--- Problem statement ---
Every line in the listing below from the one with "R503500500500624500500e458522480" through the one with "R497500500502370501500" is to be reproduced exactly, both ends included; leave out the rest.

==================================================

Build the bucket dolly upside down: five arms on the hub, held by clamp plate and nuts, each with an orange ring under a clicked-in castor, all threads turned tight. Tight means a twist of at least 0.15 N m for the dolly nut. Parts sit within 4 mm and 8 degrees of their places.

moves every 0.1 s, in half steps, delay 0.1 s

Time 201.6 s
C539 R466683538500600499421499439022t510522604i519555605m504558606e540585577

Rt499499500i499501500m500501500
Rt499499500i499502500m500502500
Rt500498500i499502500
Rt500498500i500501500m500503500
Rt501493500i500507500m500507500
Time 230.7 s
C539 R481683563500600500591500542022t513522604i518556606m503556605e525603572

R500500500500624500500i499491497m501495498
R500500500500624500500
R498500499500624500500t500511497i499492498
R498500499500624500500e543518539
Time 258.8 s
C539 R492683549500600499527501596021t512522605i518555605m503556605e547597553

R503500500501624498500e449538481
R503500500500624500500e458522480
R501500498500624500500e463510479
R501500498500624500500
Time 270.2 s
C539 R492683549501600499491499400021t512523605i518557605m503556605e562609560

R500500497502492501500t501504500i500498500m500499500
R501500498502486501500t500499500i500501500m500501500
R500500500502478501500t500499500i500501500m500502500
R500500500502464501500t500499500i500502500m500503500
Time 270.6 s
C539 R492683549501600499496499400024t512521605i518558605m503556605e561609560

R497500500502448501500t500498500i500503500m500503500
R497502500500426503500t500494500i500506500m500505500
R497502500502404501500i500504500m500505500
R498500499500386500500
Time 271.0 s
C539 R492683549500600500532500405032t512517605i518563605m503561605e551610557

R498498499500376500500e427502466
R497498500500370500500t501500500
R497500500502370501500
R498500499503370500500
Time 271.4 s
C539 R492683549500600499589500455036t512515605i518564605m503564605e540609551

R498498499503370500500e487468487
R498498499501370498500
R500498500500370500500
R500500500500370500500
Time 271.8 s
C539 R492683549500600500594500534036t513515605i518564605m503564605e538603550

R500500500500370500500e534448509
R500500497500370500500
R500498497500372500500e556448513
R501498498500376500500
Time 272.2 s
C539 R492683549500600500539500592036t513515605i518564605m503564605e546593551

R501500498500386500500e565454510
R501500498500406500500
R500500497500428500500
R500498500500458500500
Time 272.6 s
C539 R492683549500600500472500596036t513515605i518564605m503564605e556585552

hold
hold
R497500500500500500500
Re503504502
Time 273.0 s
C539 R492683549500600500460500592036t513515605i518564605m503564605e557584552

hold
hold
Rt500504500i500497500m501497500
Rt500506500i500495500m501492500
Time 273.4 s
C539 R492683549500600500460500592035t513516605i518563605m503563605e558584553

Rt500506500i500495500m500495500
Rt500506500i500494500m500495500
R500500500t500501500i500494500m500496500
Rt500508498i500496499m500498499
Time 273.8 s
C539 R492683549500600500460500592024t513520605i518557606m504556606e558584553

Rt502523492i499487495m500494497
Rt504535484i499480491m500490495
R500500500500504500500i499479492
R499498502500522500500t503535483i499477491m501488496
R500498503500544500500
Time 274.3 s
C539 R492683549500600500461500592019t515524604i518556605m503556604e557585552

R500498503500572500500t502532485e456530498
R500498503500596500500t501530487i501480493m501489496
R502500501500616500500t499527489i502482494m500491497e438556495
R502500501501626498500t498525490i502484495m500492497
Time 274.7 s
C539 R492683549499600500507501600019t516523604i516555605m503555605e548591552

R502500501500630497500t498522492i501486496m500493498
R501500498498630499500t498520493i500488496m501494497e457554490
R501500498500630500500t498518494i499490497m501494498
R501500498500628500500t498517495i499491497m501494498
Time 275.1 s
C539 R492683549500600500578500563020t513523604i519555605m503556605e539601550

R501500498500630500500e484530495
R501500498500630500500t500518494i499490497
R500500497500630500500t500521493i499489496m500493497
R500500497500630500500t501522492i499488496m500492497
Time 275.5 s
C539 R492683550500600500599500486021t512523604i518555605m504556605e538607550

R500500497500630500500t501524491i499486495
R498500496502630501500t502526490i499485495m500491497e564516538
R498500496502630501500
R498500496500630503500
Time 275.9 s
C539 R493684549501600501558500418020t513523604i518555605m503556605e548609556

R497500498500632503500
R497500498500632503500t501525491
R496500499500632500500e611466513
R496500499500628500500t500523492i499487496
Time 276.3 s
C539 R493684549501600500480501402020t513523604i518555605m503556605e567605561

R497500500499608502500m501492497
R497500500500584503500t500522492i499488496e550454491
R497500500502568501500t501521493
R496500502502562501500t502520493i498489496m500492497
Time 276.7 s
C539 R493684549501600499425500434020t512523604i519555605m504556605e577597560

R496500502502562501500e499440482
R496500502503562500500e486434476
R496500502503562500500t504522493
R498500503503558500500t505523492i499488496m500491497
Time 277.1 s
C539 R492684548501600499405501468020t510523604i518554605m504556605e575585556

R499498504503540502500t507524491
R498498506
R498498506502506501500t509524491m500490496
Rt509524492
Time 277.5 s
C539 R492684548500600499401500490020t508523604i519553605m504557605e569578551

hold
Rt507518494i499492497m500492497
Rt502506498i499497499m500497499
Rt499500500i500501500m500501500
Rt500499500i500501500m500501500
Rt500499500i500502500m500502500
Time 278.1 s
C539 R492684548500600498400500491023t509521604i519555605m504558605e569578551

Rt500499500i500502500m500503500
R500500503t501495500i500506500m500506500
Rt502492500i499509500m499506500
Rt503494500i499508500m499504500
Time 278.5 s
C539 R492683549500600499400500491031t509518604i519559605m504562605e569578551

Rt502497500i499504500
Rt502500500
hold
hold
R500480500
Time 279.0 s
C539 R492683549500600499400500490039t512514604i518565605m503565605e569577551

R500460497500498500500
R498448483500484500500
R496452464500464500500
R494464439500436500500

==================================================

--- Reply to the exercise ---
R503500500500624500500e458522480
R501500498500624500500e463510479
R501500498500624500500
Time 270.2 s
C539 R492683549501600499491499400021t512523605i518557605m503556605e562609560

R500500497502492501500t501504500i500498500m500499500
R501500498502486501500t500499500i500501500m500501500
R500500500502478501500t500499500i500501500m500502500
R500500500502464501500t500499500i500502500m500503500
Time 270.6 s
C539 R492683549501600499496499400024t512521605i518558605m503556605e561609560

R497500500502448501500t500498500i500503500m500503500
R497502500500426503500t500494500i500506500m500505500
R497502500502404501500i500504500m500505500
R498500499500386500500
Time 271.0 s
C539 R492683549500600500532500405032t512517605i518563605m503561605e551610557

R498498499500376500500e427502466
R497498500500370500500t501500500
R497500500502370501500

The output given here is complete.